Le discours de la défense peut malgré tout aboutir à une nouvelle intervention populiste, une nouvelle mesure de grâce, à l’aube d’une élection présidentielle qui s’annonce difficile pour le pouvoir en place. Satisfaire des pleureurs remplis de bons sentiments est en général payant dans les urnes. Cela s’appelle du populisme. Ce sont les mêmes pleureurs remplis de bons sentiments qui, plus tard, exigeront que des délinquants soient enfermés à vie alors que leurs infractions seront bien mineures en regard d’un assassinat.
Les deux perdantes seront alors clairement désignées : les femmes, dont la responsabilité et donc leur égalité avec les hommes et leur liberté auront été niées ; la justice, dont les principes seront niés en piétinant l’état de droit.
Et dans mes romans ?
Ai-je abordé les cas de violences et de soumissions entre hommes et femmes dans mes romans et mes nouvelles ? Oui, de nombreuses fois. Bien entendu, on ne fait pas de bonnes histoires avec de l’eau tiède. Quand violence il y a, elle n’est pas en demi-mesure. Mais, par contre, j’ai su -du moins je l’espère- être plus subtil que les « défenseurs » de telle ou tel assassin.

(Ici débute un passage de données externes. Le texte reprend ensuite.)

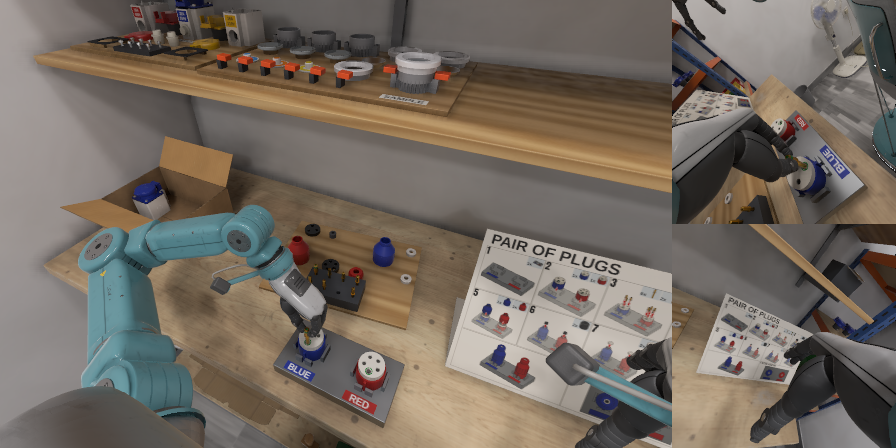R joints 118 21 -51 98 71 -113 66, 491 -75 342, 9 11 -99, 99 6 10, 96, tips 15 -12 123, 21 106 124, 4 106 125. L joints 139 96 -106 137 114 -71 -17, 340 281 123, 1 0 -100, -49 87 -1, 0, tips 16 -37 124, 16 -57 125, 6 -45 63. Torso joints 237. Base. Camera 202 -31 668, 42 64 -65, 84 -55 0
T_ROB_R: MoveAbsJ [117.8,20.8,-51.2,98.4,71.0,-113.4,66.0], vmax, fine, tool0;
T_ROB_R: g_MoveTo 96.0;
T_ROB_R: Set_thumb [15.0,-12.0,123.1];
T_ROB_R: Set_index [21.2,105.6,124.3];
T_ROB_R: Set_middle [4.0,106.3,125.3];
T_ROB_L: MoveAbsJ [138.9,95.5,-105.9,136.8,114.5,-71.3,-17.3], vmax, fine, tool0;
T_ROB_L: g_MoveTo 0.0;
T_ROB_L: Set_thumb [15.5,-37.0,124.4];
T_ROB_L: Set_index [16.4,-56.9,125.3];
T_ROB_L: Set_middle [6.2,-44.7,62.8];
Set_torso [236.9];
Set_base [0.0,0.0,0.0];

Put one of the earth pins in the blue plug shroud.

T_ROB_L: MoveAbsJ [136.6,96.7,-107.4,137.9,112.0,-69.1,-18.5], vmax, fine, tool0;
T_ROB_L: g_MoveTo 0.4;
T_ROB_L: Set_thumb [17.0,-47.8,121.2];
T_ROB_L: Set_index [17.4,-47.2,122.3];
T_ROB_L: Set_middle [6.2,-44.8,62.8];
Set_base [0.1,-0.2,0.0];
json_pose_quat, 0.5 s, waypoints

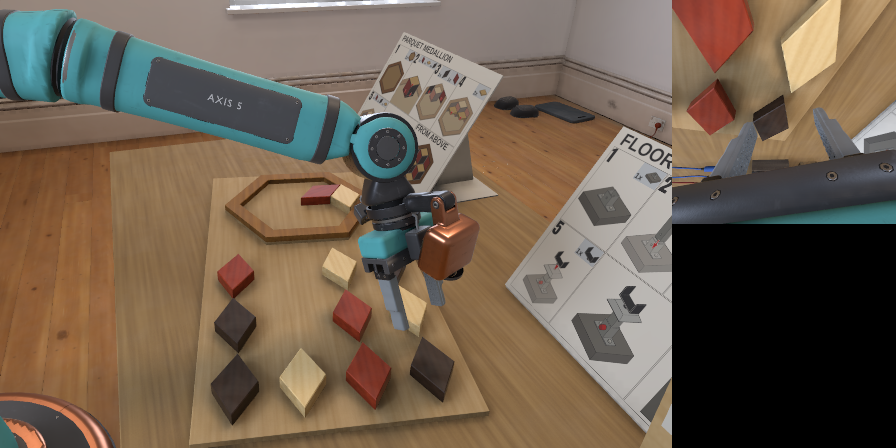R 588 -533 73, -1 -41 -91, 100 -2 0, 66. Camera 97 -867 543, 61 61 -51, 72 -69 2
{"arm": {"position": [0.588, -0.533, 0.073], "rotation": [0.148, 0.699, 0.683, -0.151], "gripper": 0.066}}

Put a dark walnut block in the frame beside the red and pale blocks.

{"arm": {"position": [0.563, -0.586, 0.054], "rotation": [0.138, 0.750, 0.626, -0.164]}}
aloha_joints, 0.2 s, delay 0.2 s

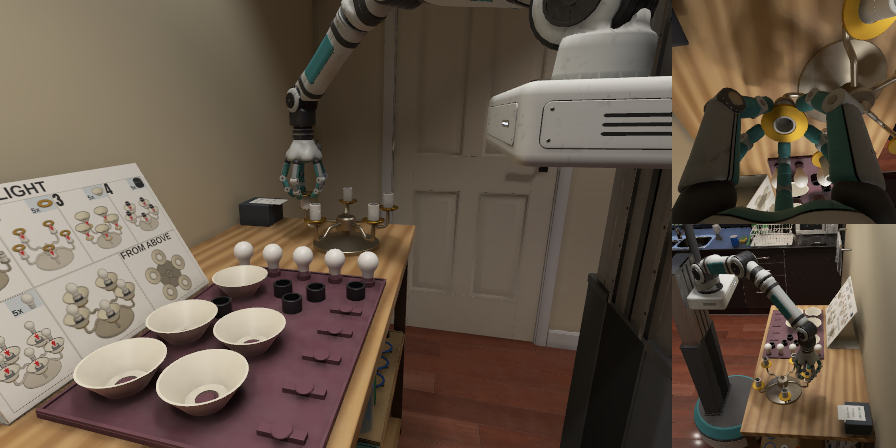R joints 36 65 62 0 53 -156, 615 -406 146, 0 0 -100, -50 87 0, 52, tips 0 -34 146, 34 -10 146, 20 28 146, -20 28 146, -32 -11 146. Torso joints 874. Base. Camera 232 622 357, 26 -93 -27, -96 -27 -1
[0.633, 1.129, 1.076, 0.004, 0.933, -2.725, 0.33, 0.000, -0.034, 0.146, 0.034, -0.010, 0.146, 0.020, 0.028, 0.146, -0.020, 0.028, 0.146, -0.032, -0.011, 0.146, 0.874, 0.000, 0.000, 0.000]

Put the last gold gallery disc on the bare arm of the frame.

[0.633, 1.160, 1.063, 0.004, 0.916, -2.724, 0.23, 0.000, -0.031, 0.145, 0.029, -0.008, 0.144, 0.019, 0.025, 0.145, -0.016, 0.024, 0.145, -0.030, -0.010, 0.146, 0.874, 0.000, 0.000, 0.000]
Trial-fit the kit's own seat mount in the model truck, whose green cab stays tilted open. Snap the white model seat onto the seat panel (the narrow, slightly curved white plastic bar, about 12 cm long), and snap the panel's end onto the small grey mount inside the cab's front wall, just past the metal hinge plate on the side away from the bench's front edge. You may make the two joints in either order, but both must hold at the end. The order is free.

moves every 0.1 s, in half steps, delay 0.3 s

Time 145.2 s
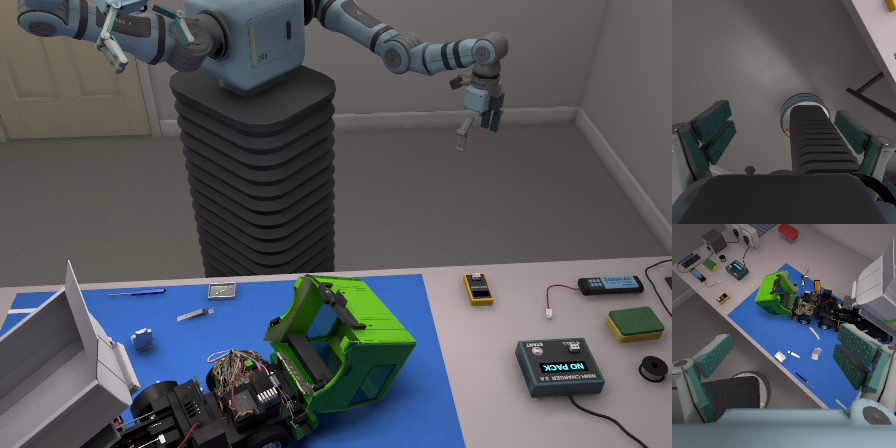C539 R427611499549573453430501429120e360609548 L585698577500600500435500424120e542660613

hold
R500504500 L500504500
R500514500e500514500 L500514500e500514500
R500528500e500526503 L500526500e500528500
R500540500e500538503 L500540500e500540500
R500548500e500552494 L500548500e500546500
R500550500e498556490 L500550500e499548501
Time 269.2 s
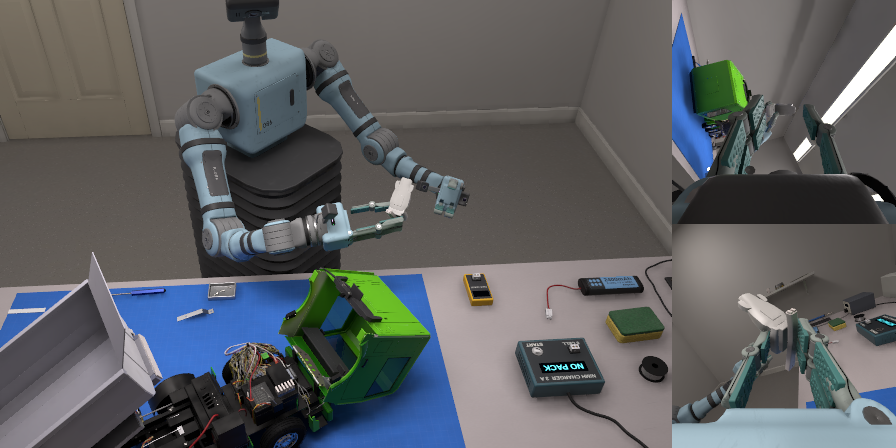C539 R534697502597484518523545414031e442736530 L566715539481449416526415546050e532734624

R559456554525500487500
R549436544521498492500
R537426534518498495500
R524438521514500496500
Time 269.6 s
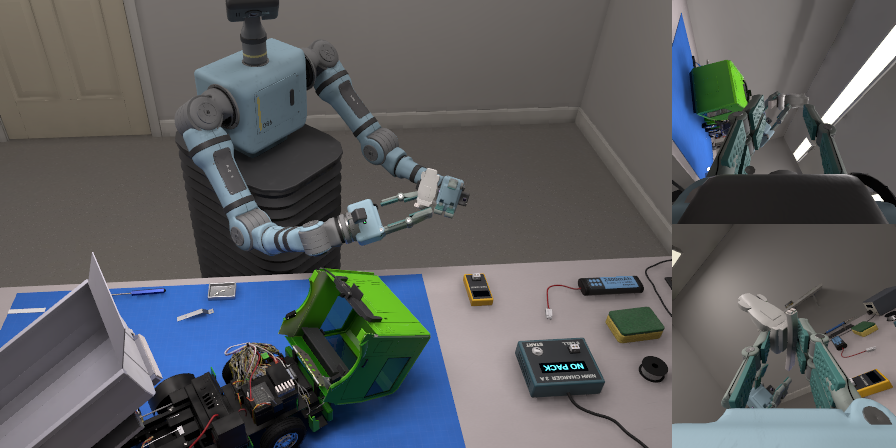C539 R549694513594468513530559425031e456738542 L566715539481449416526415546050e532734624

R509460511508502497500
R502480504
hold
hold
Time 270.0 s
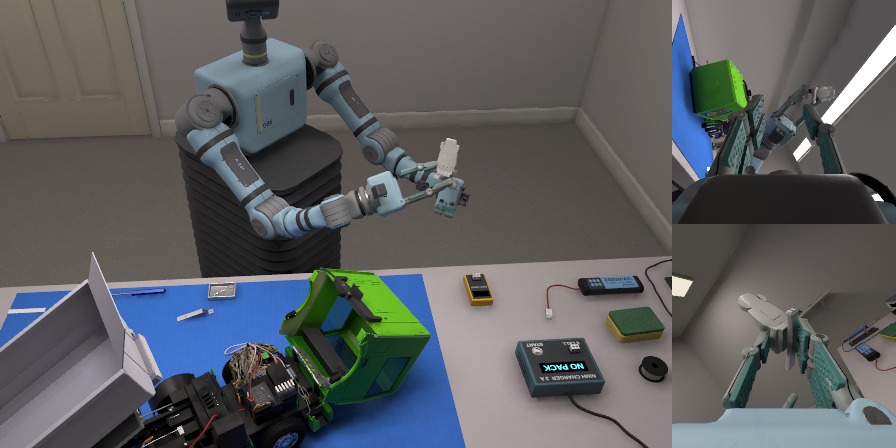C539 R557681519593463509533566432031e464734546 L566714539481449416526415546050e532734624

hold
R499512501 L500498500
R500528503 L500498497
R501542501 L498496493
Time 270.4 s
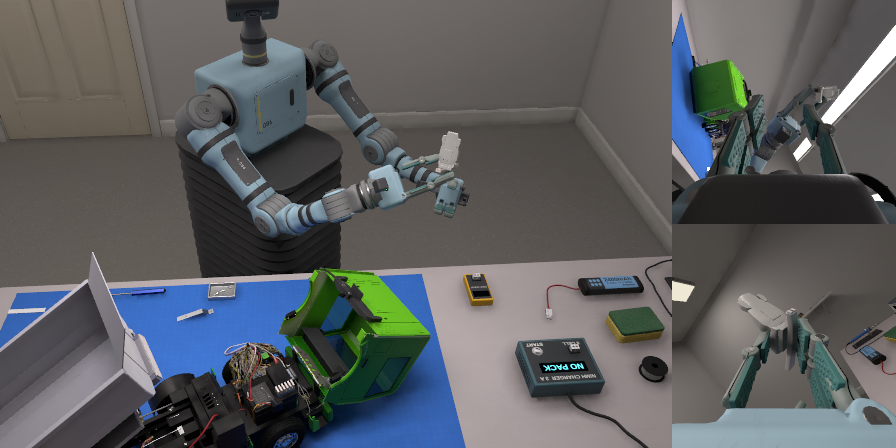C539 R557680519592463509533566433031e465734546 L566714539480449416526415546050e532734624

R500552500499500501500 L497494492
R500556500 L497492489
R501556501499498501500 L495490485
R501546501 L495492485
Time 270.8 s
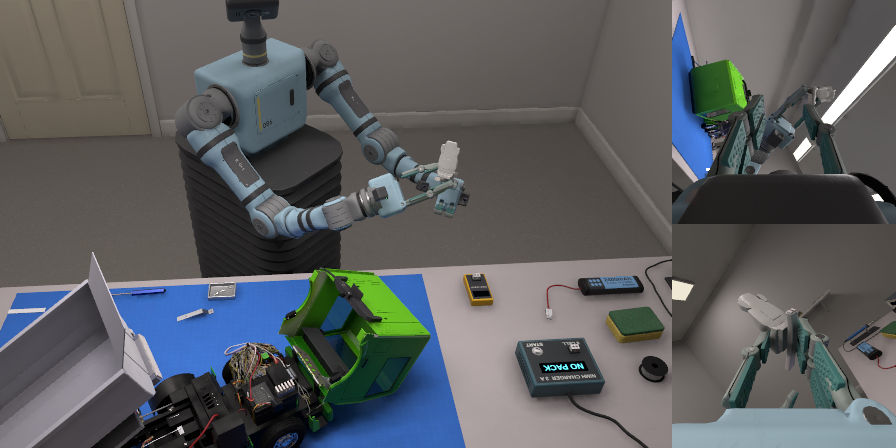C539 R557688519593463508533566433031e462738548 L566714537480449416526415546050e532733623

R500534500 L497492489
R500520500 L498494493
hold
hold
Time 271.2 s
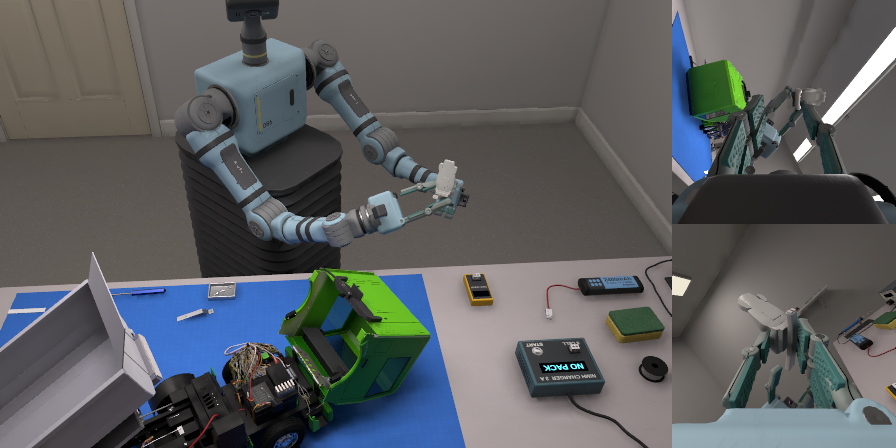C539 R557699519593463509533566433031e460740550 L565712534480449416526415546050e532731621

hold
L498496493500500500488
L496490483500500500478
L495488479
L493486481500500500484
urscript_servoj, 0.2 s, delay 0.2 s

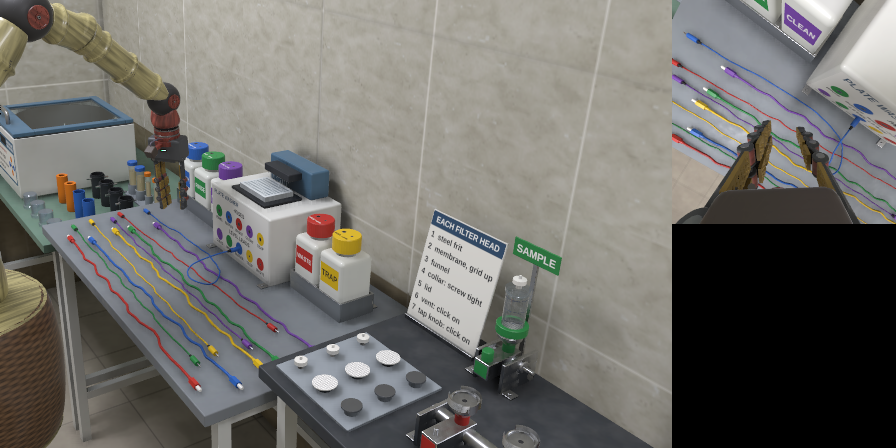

Dans Douze Mois, l’homme est la première victime. Dans le cycle de Morbourg, les membres d’une secte pratiquant des violences et des meurtres sur des jeunes filles sont assassinés par une vengeresse. Le cas le plus intéressant est, cependant, probablement Le Violon : l’homme est initialement le coupable, un coupable qui est conscient de sa culpabilité, mais la femme y est plus trouble qu’on ne le croit au départ. Plus classiquement, dans Vacances Plagiées, la première nouvelle du recueil Le Temps Perdu ne l’est pas pour tout le monde, on rencontre une veuve noire. Ce ne sont là que les principaux exemples.